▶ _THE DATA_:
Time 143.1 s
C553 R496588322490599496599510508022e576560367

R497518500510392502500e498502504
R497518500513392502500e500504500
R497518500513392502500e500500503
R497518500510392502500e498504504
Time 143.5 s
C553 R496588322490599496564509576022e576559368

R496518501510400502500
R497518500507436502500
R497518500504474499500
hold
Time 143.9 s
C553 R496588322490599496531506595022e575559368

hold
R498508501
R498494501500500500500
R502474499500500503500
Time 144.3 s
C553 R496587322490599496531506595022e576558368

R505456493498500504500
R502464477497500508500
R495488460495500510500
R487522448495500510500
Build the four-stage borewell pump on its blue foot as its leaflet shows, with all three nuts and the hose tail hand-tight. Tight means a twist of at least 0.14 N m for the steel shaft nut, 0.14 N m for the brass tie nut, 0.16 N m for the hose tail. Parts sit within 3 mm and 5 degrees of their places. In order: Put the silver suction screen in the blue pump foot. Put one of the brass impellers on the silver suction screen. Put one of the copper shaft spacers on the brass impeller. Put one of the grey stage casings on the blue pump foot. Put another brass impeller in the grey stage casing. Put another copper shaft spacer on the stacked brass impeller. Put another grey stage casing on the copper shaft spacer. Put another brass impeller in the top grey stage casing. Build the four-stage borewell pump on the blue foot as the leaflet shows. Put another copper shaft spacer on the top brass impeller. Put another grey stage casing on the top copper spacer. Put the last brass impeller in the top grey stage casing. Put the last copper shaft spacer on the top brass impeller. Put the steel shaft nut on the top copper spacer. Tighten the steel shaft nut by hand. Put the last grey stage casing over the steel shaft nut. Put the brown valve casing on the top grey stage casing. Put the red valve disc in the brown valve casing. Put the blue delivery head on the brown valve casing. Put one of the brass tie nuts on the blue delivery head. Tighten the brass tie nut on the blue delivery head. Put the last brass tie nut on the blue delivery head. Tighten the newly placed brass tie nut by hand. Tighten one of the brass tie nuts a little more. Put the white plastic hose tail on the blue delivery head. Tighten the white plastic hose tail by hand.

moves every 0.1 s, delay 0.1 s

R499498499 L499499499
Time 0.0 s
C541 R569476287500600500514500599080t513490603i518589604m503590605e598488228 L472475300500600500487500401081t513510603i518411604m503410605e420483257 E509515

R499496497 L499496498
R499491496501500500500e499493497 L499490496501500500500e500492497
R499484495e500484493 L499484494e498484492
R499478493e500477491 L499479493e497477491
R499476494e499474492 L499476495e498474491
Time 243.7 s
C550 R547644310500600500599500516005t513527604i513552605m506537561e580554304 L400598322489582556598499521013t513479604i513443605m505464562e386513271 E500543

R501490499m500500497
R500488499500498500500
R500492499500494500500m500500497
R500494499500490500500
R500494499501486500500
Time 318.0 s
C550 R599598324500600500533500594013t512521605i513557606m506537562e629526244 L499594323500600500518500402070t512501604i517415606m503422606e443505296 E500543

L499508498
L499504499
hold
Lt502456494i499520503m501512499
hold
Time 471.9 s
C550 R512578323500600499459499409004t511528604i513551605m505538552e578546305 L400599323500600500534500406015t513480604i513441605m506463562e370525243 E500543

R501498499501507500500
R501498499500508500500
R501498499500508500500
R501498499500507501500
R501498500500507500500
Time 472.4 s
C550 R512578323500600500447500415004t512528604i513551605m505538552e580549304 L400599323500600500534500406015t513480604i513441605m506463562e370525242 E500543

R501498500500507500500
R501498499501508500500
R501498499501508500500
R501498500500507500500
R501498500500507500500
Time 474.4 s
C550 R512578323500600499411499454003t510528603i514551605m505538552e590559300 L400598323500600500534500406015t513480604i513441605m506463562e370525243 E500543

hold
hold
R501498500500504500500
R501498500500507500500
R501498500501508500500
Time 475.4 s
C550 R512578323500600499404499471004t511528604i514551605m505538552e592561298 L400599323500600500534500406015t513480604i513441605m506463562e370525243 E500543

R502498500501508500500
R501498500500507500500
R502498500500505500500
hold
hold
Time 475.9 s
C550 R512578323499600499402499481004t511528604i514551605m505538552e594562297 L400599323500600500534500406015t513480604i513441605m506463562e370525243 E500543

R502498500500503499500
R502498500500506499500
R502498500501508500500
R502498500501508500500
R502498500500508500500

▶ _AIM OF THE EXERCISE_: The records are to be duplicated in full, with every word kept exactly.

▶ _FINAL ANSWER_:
Time 143.1 s
C553 R496588322490599496599510508022e576560367

R497518500510392502500e498502504
R497518500513392502500e500504500
R497518500513392502500e500500503
R497518500510392502500e498504504
Time 143.5 s
C553 R496588322490599496564509576022e576559368

R496518501510400502500
R497518500507436502500
R497518500504474499500
hold
Time 143.9 s
C553 R496588322490599496531506595022e575559368

hold
R498508501
R498494501500500500500
R502474499500500503500
Time 144.3 s
C553 R496587322490599496531506595022e576558368

R505456493498500504500
R502464477497500508500
R495488460495500510500
R487522448495500510500
Build the four-stage borewell pump on its blue foot as its leaflet shows, with all three nuts and the hose tail hand-tight. Tight means a twist of at least 0.14 N m for the steel shaft nut, 0.14 N m for the brass tie nut, 0.16 N m for the hose tail. Parts sit within 3 mm and 5 degrees of their places. In order: Put the silver suction screen in the blue pump foot. Put one of the brass impellers on the silver suction screen. Put one of the copper shaft spacers on the brass impeller. Put one of the grey stage casings on the blue pump foot. Put another brass impeller in the grey stage casing. Put another copper shaft spacer on the stacked brass impeller. Put another grey stage casing on the copper shaft spacer. Put another brass impeller in the top grey stage casing. Build the four-stage borewell pump on the blue foot as the leaflet shows. Put another copper shaft spacer on the top brass impeller. Put another grey stage casing on the top copper spacer. Put the last brass impeller in the top grey stage casing. Put the last copper shaft spacer on the top brass impeller. Put the steel shaft nut on the top copper spacer. Tighten the steel shaft nut by hand. Put the last grey stage casing over the steel shaft nut. Put the brown valve casing on the top grey stage casing. Put the red valve disc in the brown valve casing. Put the blue delivery head on the brown valve casing. Put one of the brass tie nuts on the blue delivery head. Tighten the brass tie nut on the blue delivery head. Put the last brass tie nut on the blue delivery head. Tighten the newly placed brass tie nut by hand. Tighten one of the brass tie nuts a little more. Put the white plastic hose tail on the blue delivery head. Tighten the white plastic hose tail by hand.

moves every 0.1 s, delay 0.1 s

R499498499 L499499499
Time 0.0 s
C541 R569476287500600500514500599080t513490603i518589604m503590605e598488228 L472475300500600500487500401081t513510603i518411604m503410605e420483257 E509515

R499496497 L499496498
R499491496501500500500e499493497 L499490496501500500500e500492497
R499484495e500484493 L499484494e498484492
R499478493e500477491 L499479493e497477491
R499476494e499474492 L499476495e498474491
Time 243.7 s
C550 R547644310500600500599500516005t513527604i513552605m506537561e580554304 L400598322489582556598499521013t513479604i513443605m505464562e386513271 E500543

R501490499m500500497
R500488499500498500500
R500492499500494500500m500500497
R500494499500490500500
R500494499501486500500
Time 318.0 s
C550 R599598324500600500533500594013t512521605i513557606m506537562e629526244 L499594323500600500518500402070t512501604i517415606m503422606e443505296 E500543

L499508498
L499504499
hold
Lt502456494i499520503m501512499
hold
Time 471.9 s
C550 R512578323500600499459499409004t511528604i513551605m505538552e578546305 L400599323500600500534500406015t513480604i513441605m506463562e370525243 E500543

R501498499501507500500
R501498499500508500500
R501498499500508500500
R501498499500507501500
R501498500500507500500
Time 472.4 s
C550 R512578323500600500447500415004t512528604i513551605m505538552e580549304 L400599323500600500534500406015t513480604i513441605m506463562e370525242 E500543

R501498500500507500500
R501498499501508500500
R501498499501508500500
R501498500500507500500
R501498500500507500500
Time 474.4 s
C550 R512578323500600499411499454003t510528603i514551605m505538552e590559300 L400598323500600500534500406015t513480604i513441605m506463562e370525243 E500543

hold
hold
R501498500500504500500
R501498500500507500500
R501498500501508500500
Time 475.4 s
C550 R512578323500600499404499471004t511528604i514551605m505538552e592561298 L400599323500600500534500406015t513480604i513441605m506463562e370525243 E500543

R502498500501508500500
R501498500500507500500
R502498500500505500500
hold
hold
Time 475.9 s
C550 R512578323499600499402499481004t511528604i514551605m505538552e594562297 L400599323500600500534500406015t513480604i513441605m506463562e370525243 E500543

R502498500500503499500
R502498500500506499500
R502498500501508500500
R502498500501508500500
R502498500500508500500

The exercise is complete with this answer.